The atoms of a dictionary $D$ can be organized into a $N \times D$ matrix as follows:

Φ ≜ [\begin{matrix} ϕ_{ω_{1}} & ϕ_{ω_{2}} & \dots & ϕ_{ω_{D}} \end{matrix}] .

where $Ω = {ω_{1}, ω_{2}, \dots, ω_{N}}$ is the index set for the atoms of $D$ . We recall that $ϕ_{ω} \in C^{N}$ , hence they have a column vector representation in the standard basis for $C^{N}$ . The order of columns doesn’t matter as long as it remains fixed once chosen.

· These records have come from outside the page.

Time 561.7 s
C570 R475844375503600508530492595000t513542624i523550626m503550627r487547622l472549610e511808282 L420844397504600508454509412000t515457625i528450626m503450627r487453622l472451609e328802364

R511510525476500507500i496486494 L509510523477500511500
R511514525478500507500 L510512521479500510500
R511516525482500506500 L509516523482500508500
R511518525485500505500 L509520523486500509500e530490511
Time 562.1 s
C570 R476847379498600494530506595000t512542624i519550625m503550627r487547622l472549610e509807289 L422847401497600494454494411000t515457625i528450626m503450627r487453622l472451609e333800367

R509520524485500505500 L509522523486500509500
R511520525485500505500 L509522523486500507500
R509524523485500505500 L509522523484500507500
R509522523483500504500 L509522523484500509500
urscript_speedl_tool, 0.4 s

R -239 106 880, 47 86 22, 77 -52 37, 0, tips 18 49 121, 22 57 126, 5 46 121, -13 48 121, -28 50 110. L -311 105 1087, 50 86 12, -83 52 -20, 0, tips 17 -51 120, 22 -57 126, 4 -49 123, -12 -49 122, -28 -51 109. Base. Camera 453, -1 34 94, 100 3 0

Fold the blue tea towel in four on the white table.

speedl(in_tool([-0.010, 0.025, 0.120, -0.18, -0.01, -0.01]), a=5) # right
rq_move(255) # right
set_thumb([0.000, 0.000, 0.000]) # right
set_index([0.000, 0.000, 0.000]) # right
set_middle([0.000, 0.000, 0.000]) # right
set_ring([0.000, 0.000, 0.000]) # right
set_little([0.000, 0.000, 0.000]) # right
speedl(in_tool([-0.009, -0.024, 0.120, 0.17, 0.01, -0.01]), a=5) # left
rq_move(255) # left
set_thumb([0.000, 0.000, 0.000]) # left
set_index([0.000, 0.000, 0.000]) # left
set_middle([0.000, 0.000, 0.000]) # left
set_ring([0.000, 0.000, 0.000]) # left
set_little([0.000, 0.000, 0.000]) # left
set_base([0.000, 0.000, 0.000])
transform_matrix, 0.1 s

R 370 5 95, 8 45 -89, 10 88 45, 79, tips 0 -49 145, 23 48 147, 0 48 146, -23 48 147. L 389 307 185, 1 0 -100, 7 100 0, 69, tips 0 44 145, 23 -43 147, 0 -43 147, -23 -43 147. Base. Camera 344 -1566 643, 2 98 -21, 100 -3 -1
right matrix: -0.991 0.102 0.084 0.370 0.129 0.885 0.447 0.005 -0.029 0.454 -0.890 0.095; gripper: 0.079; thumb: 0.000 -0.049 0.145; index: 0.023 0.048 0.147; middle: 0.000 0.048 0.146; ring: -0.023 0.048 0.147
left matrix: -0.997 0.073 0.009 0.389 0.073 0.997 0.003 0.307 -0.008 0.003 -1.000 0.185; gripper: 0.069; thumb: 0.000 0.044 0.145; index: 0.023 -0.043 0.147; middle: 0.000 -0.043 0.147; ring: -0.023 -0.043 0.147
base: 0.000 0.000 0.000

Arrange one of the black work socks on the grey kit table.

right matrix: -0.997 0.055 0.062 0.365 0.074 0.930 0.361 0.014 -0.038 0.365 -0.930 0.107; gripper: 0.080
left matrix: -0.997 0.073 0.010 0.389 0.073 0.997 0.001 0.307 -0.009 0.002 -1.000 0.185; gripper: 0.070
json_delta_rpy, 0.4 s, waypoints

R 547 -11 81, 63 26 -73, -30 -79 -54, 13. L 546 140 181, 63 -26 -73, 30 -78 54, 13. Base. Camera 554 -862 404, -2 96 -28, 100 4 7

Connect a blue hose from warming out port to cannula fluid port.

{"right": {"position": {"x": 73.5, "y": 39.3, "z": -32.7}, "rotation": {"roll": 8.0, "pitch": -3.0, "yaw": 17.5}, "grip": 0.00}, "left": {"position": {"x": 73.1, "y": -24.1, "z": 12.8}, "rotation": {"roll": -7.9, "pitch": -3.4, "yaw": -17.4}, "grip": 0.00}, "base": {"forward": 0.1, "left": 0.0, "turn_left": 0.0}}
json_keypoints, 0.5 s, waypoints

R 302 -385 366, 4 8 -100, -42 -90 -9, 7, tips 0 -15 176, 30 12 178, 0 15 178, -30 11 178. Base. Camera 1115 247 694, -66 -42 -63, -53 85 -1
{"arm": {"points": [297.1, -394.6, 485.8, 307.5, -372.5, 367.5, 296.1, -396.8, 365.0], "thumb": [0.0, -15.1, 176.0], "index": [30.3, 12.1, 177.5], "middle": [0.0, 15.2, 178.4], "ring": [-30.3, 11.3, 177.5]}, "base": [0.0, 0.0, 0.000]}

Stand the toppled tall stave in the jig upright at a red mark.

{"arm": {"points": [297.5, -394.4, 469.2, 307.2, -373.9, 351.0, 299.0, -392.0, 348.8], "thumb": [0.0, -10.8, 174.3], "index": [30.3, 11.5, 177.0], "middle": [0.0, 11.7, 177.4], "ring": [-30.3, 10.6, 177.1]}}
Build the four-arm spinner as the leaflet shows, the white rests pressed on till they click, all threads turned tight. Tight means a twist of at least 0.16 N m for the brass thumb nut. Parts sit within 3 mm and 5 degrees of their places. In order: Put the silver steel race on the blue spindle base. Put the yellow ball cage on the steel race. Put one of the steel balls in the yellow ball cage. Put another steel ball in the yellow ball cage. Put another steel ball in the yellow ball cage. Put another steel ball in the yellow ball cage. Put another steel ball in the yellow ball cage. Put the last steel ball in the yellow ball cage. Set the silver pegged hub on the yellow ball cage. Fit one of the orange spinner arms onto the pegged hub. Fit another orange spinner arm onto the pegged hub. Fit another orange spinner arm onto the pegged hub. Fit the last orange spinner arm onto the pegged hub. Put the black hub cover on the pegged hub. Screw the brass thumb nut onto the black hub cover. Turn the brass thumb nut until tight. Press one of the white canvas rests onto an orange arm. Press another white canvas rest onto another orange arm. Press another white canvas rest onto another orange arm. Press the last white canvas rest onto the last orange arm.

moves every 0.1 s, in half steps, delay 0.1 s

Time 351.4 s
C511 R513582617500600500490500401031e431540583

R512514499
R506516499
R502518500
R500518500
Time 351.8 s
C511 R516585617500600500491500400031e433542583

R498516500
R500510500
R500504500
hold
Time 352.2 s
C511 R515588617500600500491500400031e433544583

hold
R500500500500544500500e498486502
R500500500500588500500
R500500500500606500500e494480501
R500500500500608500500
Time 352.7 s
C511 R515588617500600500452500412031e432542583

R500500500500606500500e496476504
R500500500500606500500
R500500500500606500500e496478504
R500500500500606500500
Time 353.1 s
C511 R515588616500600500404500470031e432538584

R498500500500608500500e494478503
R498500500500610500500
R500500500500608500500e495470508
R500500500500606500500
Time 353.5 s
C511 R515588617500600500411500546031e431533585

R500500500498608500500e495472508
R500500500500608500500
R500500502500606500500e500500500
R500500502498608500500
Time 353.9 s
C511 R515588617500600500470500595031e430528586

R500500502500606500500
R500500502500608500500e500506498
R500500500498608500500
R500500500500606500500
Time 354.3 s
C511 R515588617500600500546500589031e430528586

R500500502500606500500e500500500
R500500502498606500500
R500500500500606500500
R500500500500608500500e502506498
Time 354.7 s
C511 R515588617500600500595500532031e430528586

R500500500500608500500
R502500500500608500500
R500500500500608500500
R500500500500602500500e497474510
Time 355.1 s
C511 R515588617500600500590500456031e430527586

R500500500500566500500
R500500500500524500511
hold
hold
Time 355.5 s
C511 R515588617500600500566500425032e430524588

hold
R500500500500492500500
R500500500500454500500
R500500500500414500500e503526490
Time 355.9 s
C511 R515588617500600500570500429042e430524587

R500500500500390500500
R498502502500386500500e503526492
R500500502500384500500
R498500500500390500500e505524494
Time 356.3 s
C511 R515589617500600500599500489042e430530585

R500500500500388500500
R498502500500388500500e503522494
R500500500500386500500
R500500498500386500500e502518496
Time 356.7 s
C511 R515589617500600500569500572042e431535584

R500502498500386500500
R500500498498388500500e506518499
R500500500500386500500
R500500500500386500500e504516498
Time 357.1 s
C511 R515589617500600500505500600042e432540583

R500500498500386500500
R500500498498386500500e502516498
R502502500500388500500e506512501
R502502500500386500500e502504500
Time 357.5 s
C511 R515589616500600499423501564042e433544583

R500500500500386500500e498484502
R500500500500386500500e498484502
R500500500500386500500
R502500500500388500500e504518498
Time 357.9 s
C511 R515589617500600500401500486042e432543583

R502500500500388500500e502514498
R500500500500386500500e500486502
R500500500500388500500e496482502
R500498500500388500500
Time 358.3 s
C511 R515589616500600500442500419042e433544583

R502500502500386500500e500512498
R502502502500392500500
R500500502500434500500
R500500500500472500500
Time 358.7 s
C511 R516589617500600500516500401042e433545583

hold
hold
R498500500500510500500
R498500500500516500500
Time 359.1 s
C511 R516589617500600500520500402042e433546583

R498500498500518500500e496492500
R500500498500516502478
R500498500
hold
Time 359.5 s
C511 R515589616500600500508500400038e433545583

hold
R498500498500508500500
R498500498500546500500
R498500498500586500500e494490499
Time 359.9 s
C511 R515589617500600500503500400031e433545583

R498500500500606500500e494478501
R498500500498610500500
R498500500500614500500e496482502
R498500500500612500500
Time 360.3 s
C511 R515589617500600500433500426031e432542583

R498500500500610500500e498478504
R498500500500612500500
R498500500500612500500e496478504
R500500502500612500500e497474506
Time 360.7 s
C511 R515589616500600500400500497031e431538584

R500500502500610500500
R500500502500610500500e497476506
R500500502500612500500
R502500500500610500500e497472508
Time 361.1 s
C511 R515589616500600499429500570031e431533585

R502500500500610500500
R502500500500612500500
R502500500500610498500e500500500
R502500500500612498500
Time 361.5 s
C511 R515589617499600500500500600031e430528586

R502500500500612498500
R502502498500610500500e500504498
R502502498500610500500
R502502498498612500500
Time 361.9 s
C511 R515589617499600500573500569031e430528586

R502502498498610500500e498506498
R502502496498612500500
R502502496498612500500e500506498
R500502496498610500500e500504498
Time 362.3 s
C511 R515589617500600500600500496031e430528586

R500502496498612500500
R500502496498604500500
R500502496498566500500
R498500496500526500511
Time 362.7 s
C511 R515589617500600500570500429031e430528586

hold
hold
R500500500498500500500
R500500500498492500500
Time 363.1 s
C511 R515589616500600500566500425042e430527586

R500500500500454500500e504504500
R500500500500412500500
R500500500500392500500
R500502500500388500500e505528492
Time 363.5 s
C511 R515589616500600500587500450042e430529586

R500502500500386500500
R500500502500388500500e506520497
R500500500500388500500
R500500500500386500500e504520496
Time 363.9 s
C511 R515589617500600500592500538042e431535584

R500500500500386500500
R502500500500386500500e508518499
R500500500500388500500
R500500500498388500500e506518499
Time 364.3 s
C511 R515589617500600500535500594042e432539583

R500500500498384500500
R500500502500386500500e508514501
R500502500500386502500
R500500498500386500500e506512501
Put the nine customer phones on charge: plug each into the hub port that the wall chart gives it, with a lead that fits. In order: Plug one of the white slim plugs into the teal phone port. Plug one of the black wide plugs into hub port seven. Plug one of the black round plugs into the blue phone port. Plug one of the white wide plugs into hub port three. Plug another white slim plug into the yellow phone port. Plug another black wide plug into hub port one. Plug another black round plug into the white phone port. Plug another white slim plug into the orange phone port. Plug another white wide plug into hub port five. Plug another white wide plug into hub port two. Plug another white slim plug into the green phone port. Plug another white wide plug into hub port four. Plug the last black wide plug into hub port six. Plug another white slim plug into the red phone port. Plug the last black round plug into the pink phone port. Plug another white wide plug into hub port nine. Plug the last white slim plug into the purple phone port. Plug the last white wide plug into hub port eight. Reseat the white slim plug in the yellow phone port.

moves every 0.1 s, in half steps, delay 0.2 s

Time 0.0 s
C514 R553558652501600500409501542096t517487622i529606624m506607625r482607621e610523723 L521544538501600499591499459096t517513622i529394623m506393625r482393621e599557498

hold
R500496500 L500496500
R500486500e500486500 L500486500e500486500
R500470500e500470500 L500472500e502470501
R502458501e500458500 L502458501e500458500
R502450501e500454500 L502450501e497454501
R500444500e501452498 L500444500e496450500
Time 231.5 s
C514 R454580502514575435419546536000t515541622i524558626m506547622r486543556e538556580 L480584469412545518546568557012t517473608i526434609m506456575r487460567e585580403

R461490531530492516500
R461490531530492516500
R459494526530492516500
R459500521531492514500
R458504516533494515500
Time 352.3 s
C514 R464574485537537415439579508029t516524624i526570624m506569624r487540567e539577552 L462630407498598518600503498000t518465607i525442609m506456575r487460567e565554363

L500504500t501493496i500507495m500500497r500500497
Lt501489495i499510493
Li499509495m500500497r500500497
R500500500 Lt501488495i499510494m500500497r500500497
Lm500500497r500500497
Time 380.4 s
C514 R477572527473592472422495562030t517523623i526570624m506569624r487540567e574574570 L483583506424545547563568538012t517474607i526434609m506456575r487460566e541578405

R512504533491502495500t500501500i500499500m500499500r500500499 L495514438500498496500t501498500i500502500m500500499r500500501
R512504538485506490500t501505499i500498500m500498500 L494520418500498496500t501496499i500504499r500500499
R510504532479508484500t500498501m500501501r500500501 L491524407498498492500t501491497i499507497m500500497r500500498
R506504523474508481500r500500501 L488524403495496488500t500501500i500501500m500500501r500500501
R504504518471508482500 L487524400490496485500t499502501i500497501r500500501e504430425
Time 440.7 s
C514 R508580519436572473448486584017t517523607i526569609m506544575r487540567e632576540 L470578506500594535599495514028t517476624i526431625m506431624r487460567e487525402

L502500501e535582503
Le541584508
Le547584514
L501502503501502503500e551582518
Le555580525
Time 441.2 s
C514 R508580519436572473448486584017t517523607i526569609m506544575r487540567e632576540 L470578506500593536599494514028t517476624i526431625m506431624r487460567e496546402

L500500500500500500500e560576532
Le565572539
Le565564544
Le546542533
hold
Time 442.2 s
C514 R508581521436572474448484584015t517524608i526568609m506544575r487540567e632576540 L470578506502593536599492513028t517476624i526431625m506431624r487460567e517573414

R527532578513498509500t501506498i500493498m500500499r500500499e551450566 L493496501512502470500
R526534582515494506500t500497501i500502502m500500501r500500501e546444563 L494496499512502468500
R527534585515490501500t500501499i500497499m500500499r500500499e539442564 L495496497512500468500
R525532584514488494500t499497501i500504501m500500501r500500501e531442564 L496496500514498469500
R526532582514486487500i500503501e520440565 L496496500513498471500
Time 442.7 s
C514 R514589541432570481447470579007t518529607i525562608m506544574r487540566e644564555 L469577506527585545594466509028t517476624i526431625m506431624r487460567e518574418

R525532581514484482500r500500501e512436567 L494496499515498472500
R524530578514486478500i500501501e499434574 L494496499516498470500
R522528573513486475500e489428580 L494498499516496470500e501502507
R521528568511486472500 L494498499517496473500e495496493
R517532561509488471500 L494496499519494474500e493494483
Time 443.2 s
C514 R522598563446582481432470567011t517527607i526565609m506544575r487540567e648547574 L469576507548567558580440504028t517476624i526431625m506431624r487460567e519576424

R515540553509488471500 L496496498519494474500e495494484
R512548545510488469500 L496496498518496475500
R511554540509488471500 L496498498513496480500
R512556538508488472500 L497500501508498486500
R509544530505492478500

Thus in matrix terminology a representation of $x \in C^{N}$ in the dictionary can be written as

x = Φ b

where $b \in C^{D}$ is a vector of coefficients to produce a superposition $x$ from the atoms of dictionary $D$ . Clearly with $D > N$ , $b$ is not unique. Rather for every vector $z \in N (Φ)$ , we have:

Φ (b + z) = Φ b + Φ z = x + 0 = x .

Definition 18.6 (Synthesis matrix)

The matrix $Φ$ is called a synthesis matrix since $x$ is synthesized from the columns of $Φ$ with the coefficient vector $b$ .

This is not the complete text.